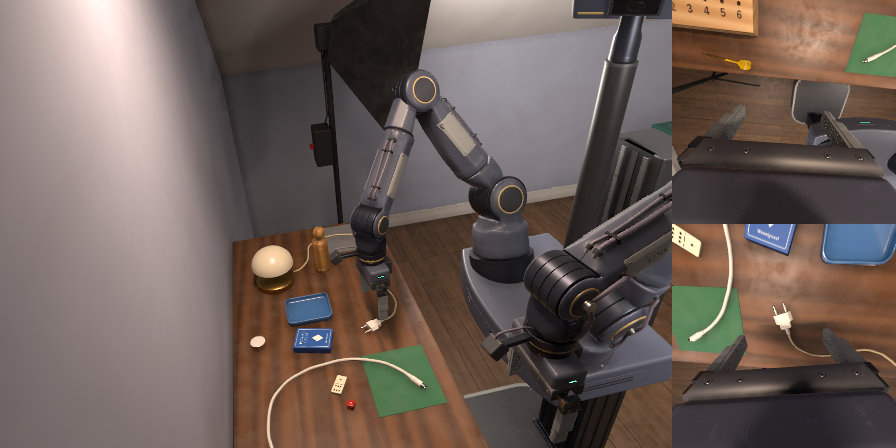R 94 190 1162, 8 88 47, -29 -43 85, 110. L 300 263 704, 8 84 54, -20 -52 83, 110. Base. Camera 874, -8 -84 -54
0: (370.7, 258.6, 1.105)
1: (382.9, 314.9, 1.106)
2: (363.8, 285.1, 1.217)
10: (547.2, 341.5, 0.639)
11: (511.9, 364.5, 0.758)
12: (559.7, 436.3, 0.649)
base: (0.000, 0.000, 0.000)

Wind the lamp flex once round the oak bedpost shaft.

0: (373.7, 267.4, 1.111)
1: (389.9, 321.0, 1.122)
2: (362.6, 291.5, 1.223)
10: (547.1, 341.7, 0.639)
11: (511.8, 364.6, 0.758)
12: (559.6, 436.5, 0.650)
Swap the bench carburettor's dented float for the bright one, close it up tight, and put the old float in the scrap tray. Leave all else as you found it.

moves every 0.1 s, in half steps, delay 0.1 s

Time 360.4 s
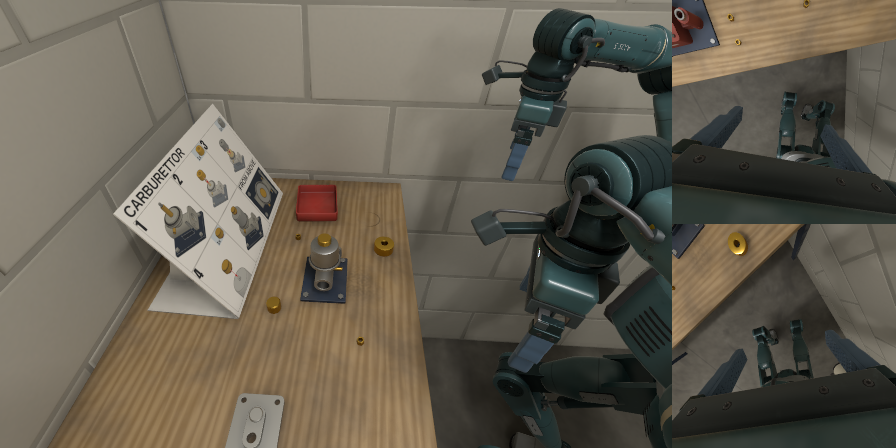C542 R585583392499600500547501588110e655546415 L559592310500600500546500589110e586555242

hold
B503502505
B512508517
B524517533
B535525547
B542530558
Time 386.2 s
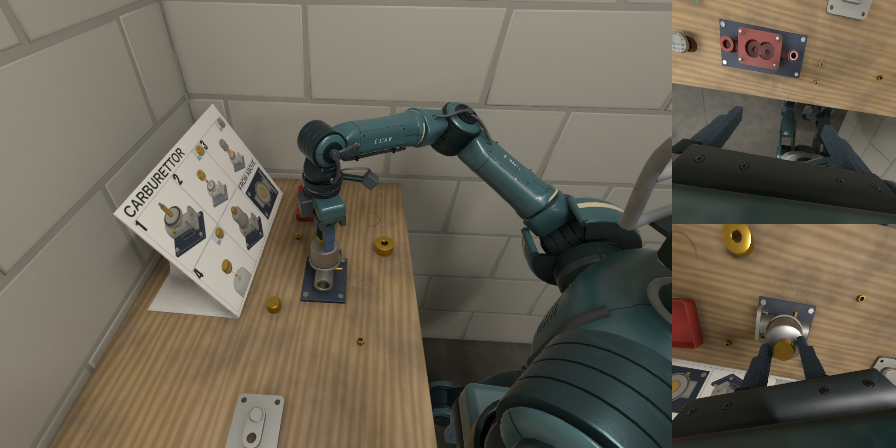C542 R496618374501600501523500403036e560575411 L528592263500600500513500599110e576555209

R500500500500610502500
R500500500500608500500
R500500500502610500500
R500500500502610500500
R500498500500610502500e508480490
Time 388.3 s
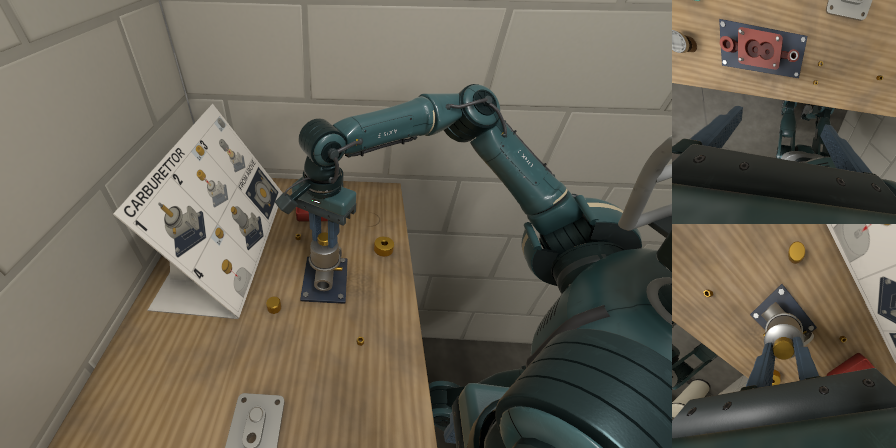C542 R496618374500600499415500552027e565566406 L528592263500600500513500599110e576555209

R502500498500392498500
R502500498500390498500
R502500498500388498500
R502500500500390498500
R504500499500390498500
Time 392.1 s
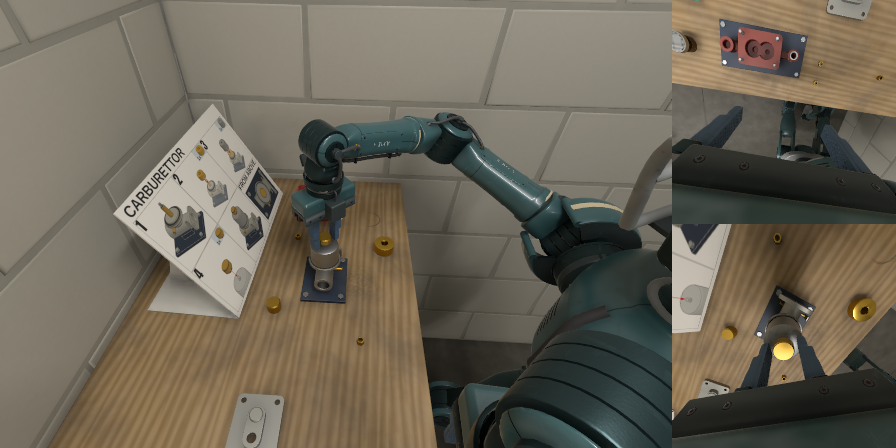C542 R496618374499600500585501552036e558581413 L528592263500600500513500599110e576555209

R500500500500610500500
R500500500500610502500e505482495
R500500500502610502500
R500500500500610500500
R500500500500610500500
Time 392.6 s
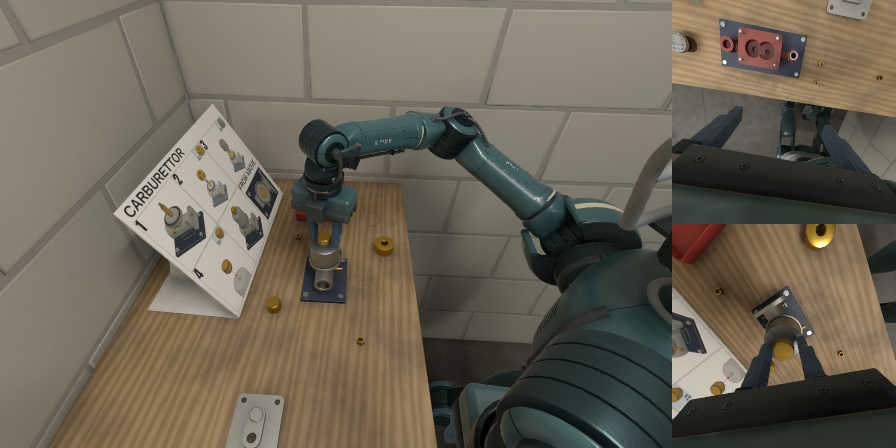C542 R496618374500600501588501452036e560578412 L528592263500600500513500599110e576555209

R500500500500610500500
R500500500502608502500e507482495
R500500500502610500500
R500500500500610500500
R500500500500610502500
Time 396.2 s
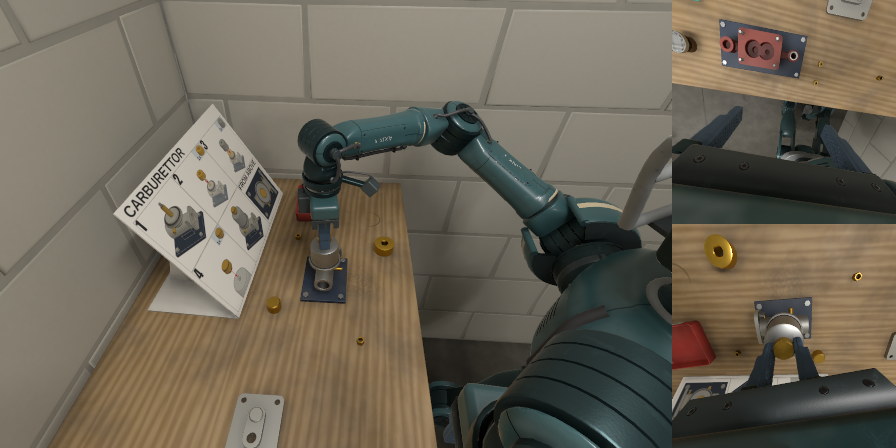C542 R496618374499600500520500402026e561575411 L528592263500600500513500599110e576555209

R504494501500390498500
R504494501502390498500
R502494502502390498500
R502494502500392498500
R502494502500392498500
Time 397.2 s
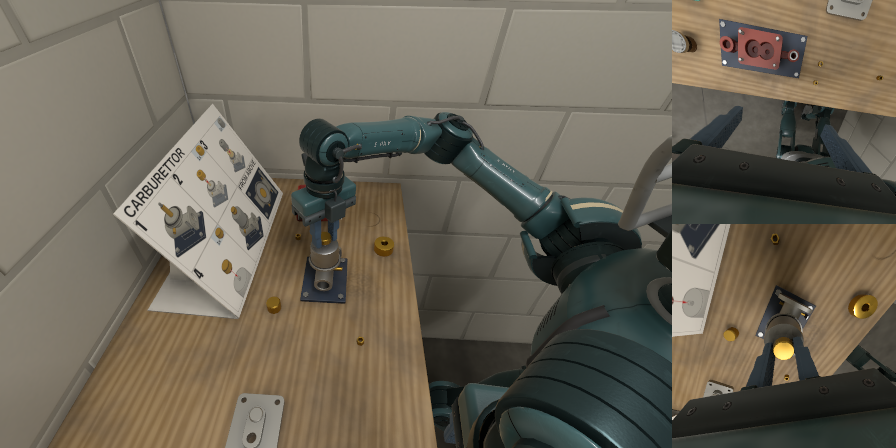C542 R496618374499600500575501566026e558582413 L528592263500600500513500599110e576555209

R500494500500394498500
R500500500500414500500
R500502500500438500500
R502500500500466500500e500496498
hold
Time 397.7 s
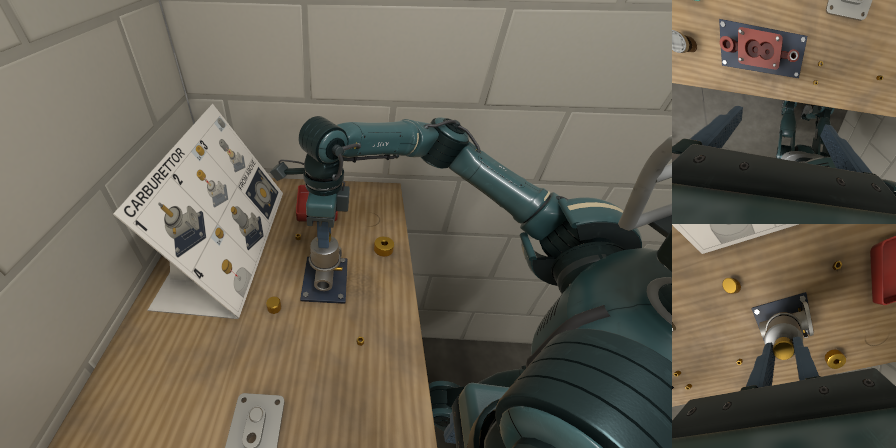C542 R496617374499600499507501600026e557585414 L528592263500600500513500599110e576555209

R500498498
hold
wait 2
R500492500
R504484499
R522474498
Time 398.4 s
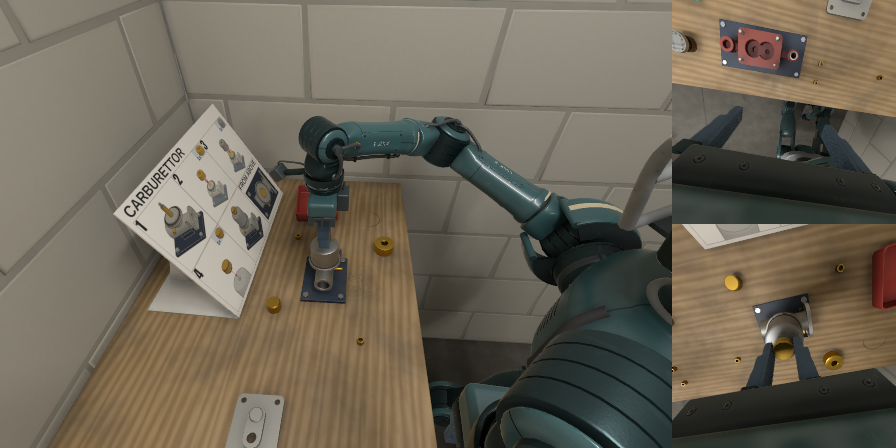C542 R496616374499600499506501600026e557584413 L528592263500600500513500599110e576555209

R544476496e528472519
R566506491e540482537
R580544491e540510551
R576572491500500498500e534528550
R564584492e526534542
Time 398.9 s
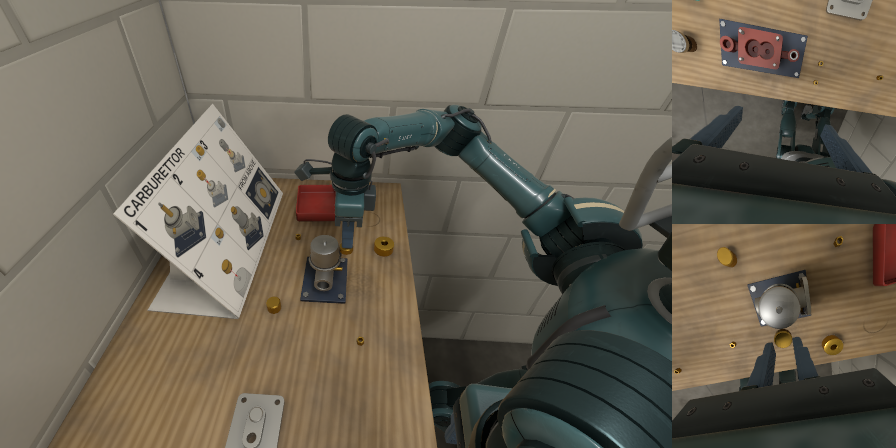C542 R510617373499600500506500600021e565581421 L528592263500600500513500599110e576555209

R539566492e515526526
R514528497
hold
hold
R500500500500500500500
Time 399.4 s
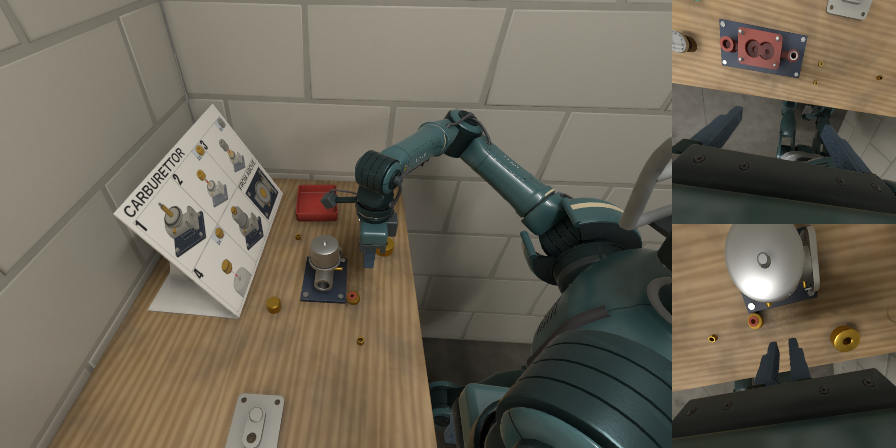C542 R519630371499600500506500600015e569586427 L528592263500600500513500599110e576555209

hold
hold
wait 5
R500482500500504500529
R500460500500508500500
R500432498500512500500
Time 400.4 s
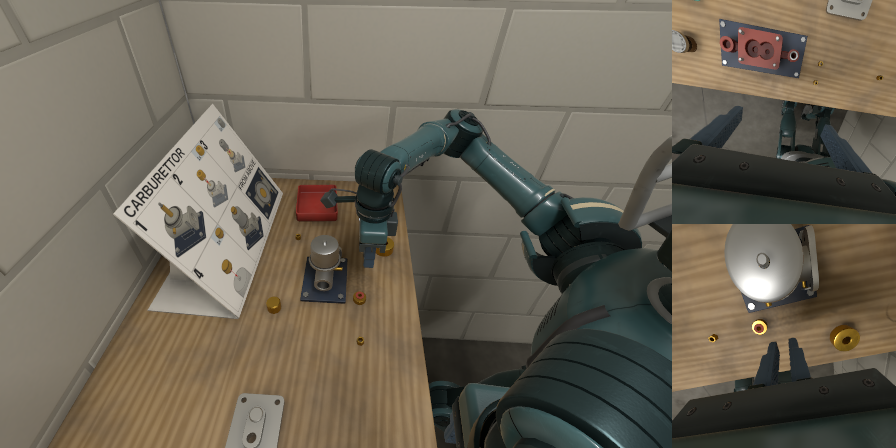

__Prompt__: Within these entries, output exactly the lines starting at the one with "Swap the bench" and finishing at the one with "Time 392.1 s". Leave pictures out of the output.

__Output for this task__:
Swap the bench carburettor's dented float for the bright one, close it up tight, and put the old float in the scrap tray. Leave all else as you found it.

moves every 0.1 s, in half steps, delay 0.1 s

Time 360.4 s
C542 R585583392499600500547501588110e655546415 L559592310500600500546500589110e586555242

hold
B503502505
B512508517
B524517533
B535525547
B542530558
Time 386.2 s
C542 R496618374501600501523500403036e560575411 L528592263500600500513500599110e576555209

R500500500500610502500
R500500500500608500500
R500500500502610500500
R500500500502610500500
R500498500500610502500e508480490
Time 388.3 s
C542 R496618374500600499415500552027e565566406 L528592263500600500513500599110e576555209

R502500498500392498500
R502500498500390498500
R502500498500388498500
R502500500500390498500
R504500499500390498500
Time 392.1 s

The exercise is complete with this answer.